18 mars 2020

Temps de lecture : 10 min

Brooklyn Shelter

Les cinq premiers jours du reste de sa vie ? C'est un peu ce que raconte très joliment le Président de Sixième Son, Michaël Boumendil, qui depuis 4 ans vit à NY avec sa famille (sa femme et 5 enfants, de 4 à 13 ans, Théo, Bethsabée, EvaLuna, Elia, Gabrielle), et pilote le développement international de l'agence. Dans Brooklyn Shelter, petit journal de bord du confinement qu'il a décidé d'écrire pour sa famille et aussi pour ses équipes françaises, ses amis qui sont à l'autre bout du monde, il est drôlement touchant.

Les cinq premiers jours du reste de sa vie ? C’est un peu ce que raconte très joliment le Président de Sixième Son, Michaël Boumendil, qui depuis 4 ans vit à NY avec sa famille (sa femme et 5 enfants, de 4 à 13 ans, Théo, Bethsabée, EvaLuna, Elia, Gabrielle), et pilote le développement international de l’agence.  Dans Brooklyn Shelter, petit journal de bord du confinement qu’il a décidé d’écrire pour sa famille et aussi pour ses équipes françaises, ses amis qui sont à l’autre bout du monde, il est drôlement touchant.

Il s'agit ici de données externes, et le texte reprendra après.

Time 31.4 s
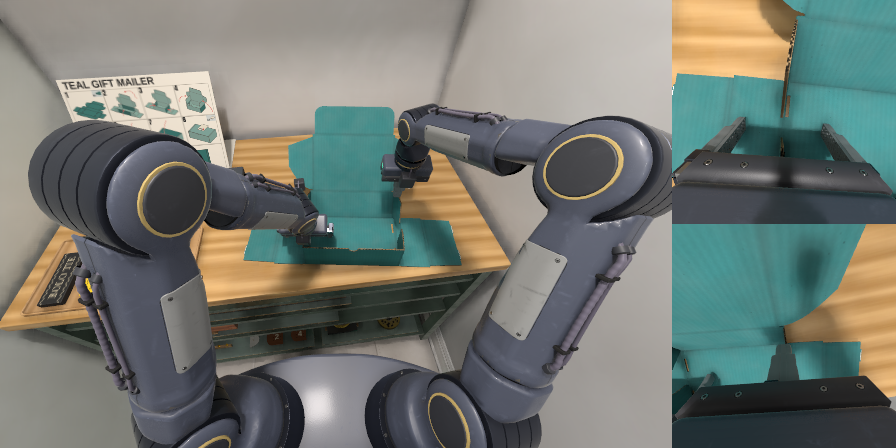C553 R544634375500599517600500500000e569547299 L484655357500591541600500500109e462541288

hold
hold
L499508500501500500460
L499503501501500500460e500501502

Et bien voilà on est le 14 mars. C’est décidé, je mets la famille en confinement. Les Américains ne comprennent pas les risques. Ils sont à la fois très paniqués et très nonchalants. Isa et moi avons décidé hier que les enfants n’iraient pas à l’école. Et ce soir, on apprend que deux parents d’élève ont été testé positifs, dont l’un est entré dans l’école cette semaine. Un exemple du paradoxe. Dans le groupe de chat de l’école, les parents paniquent car l’école dit qu’en l’absence d’une décision politique, ils ne peuvent pas fermer. Et puis, dans la soirée, on apprend que le gouverneur de NY décide de fermer les écoles. Sur ce même groupe chat, une mère de famille commente la fermeture. « Bon, ben maintenant qu’il n’y a plus école, qui est partant pour organiser des activités avec les petits ? ». Voilà où on en est.

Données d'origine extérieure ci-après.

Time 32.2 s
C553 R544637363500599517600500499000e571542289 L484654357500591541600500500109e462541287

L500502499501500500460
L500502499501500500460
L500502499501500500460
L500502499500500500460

Les équipes des différents bureaux de Sixième Son m’appellent et c’est souvent surprenant. Ceux qui paniquent ou ceux qui au contraire restent zen ne sont pas forcément ceux que je croyais. De façon générale, ceux qui ont des enfants vont devoir s’adapter plus fortement. Assez touchant de voir ceux qui m’appellent pour me dire qu’ils restent dans le navire et qu’ils veulent en découdre, qu’ils veulent préparer la suite. Celui qui souffre le plus, c’est Ramon, à Barcelone. Je ne sais pas quoi lui dire. Laurent est inquiet mais il est pro, il dirige parfaitement l’agence. On instaure une réunion de crise quotidienne.

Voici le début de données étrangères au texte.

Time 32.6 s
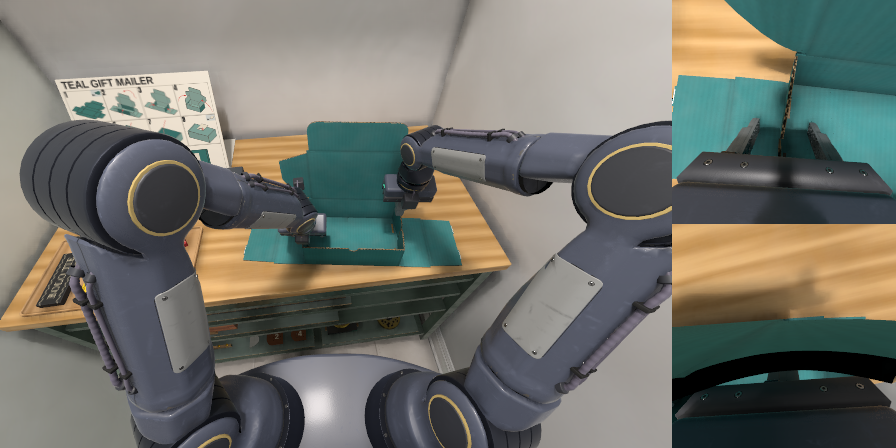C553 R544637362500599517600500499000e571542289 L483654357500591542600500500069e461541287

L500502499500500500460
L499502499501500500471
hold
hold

A la fin de la journée, chacun repart avec son ordinateur du bureau. L’IT a bien fait son job. Chacun pourra se connecter aux autres comme si de rien n’était. Il y a un côté. « Ce n’est qu’un au revoir. » Veille d’armes. Côté logistique, à la maison, on est plutôt bien lotis. Isa a vu venir le coup et on a de la réserve. Je m’inquiète juste pour les fruits et les légumes, pour le frais. Demain, je tente de commander des graines de carottes, de concombres, de petit-pois. Ça donnera l’occasion de faire du jardinage avec les enfants et de parler de la valeur de la nourriture. Et puis, moi, je crois qu’on est partis pour 2 mois a minima. Si mes souvenirs d’enfance sont justes, les concombres, ça pousse vite et ça se récolte en un mois et demi !

Journal du 15 mars

Les rumeurs de France se multiplient. Le Président français doit annoncer des choses, mais quoi ? Ici, pas d’annonce officielle claire. Donald Trump dit qu’il maitrise et le gouverneur de NY Cuomo dit qu’il faut se préparer au pire. Je vois bien que l’optimisme génétique des Américains les empêchent de regarder les choses avec discernement parfois. L’expression « virus chinois » que je lis ici et là ne me semble pas simplement raciste mais en premier lieu l’expression naïve et condescendante d’une folie qui semble dire « ce n’est pas pour moi ». Tout ça n’est pas très clair.

Et en matière de clarté, à la maison aussi, il va falloir bouger. Il va surtout falloir qu’on définisse un agenda plus structuré avec les petits. Theo passe sa journée sur la Xbox, Bethsabée et EvaLuna passent leur vie sur TikTok, Elia et Gabrielle surfent sur Netflix. Et on engrange les kilos. L’alimentation va devenir un sujet. C’est vrai qu’on est contents de se retrouver ensemble. Depuis deux jours, tous les repas ont droit à leur entrée / plat / dessert. Ce n’était pas l’idée quand on a décidé de faire du stock. Il faut qu’on se reprenne.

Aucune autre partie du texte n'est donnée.